The Power of Now is a book by Eckhart Tolle, that sells itself as the road to happiness (sorry he's against using the word happiness, I mean fulfillment).

What I liked:

I liked how he encouraged you to live in the "Now" and to remove yourself from your inner mind and act as an observer. I liked it when it was over.

What I didn't like:

I didn't like the style of him answering questions that people pose to him. Just because you answer a question, it doesn't mean the answer makes any sense!

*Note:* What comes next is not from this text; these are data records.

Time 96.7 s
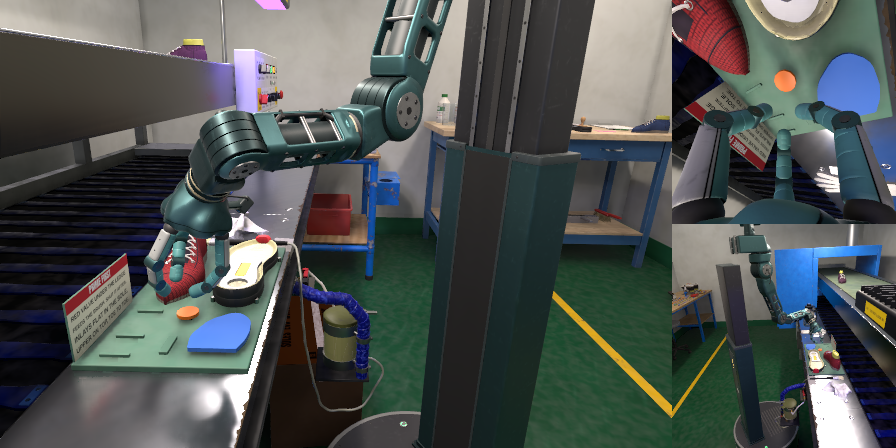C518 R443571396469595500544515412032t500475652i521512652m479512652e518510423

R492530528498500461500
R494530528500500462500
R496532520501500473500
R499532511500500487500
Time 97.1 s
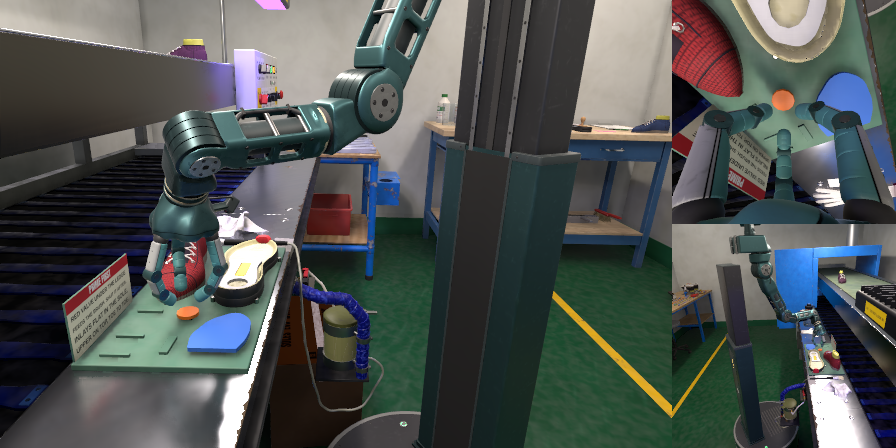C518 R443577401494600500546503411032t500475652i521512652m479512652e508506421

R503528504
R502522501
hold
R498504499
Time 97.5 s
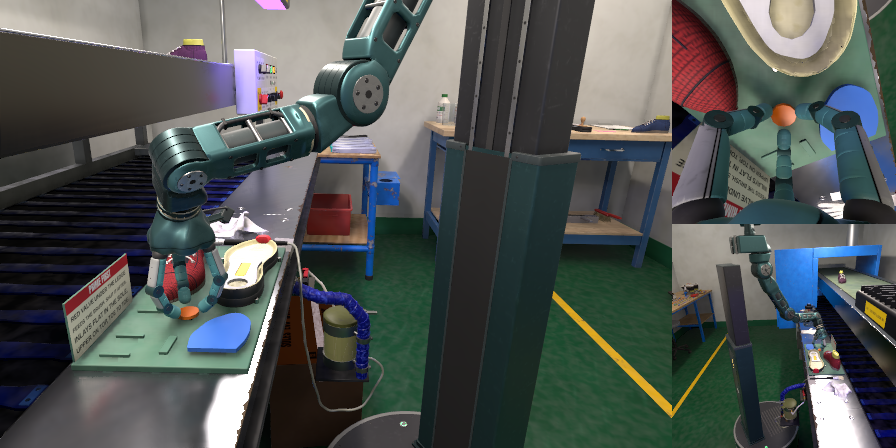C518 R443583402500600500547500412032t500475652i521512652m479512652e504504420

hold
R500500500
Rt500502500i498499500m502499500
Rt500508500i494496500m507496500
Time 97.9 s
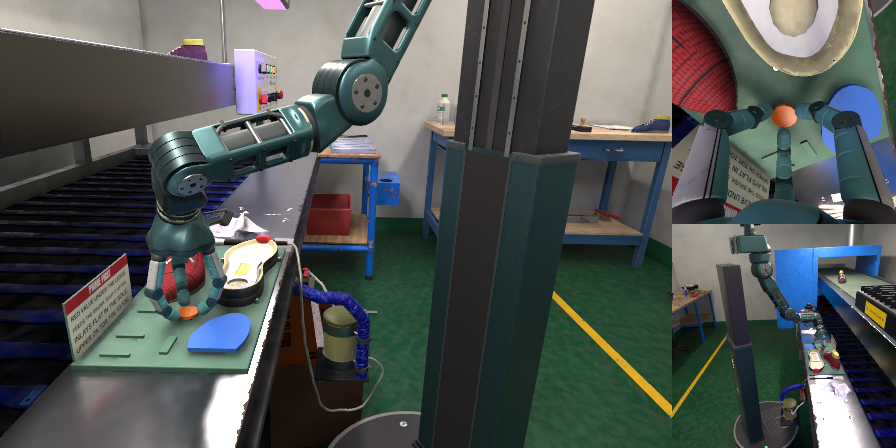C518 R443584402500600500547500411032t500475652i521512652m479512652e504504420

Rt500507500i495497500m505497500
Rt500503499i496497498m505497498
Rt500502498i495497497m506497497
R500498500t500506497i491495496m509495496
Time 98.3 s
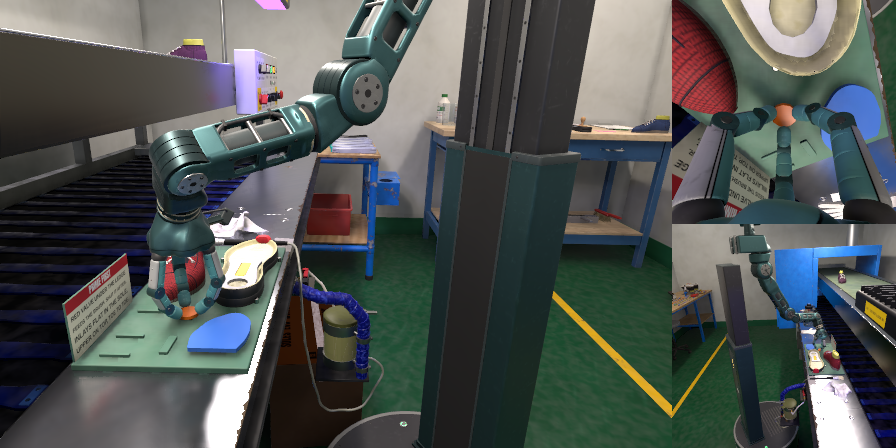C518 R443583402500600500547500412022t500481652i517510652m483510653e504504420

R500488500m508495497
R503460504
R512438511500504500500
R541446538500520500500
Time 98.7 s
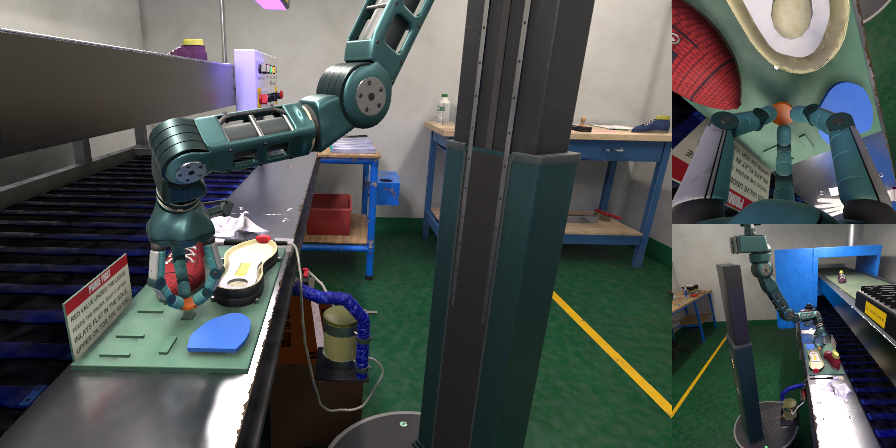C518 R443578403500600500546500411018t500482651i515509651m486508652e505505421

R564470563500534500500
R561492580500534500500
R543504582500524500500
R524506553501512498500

I hate his cocky attitude. I think it's great that he found inner peace and he's trying to help others, but come on he's not a prophet or a god. He espouses such lofty claims without any scientific or even logical evidence, insists they are universal facts of the world, and hides behind a lot of new age mumbo jumbo. I guess you have to be confident about any opinion you have to be taken seriously (the follow the leader mentality), but honestly I didn't like his tone at all, and thought he was condescending in a way that made little sense to me. Also, he didn't really give that much practical advice. All of the advice was about theoretical mindsets that people might have.
If he was my therapist I would go even crazier.

My biggest problem with this book, is the apologetic stance it takes on abuse. Whether that is abuse from your spouse, parents, friends, or strangers he claims that you shouldn't be mad, because "they could not have done anything else". What kind of fatalist BS is that? Imagine if a therapist told that to a rape victim! It kind of reminds me of the stance taken in "Radical Forgiveness", but at least that book acknowledges the issue of not staying in a toxic environment, this just throws the whole thing out the window!

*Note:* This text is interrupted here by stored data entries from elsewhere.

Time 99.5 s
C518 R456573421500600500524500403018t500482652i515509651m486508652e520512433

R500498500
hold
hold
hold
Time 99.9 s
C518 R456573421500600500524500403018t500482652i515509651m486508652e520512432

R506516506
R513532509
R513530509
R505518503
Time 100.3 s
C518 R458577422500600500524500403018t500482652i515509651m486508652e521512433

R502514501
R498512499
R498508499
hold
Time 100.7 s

As a whole, I don't think this book is horrible, but he makes such strange claims that it becomes a religion on its own. The fact that Jesus and God are just misunderstood concepts for millennia and we should look at what the spirit is, or that he believes the spirit lives on but not in an afterlife? What does that even mean?

Since human civilization came to be, people have been looking for the meaning of life, and I don't feel any closer to it from reading this book, despite him claiming to have all of the answers.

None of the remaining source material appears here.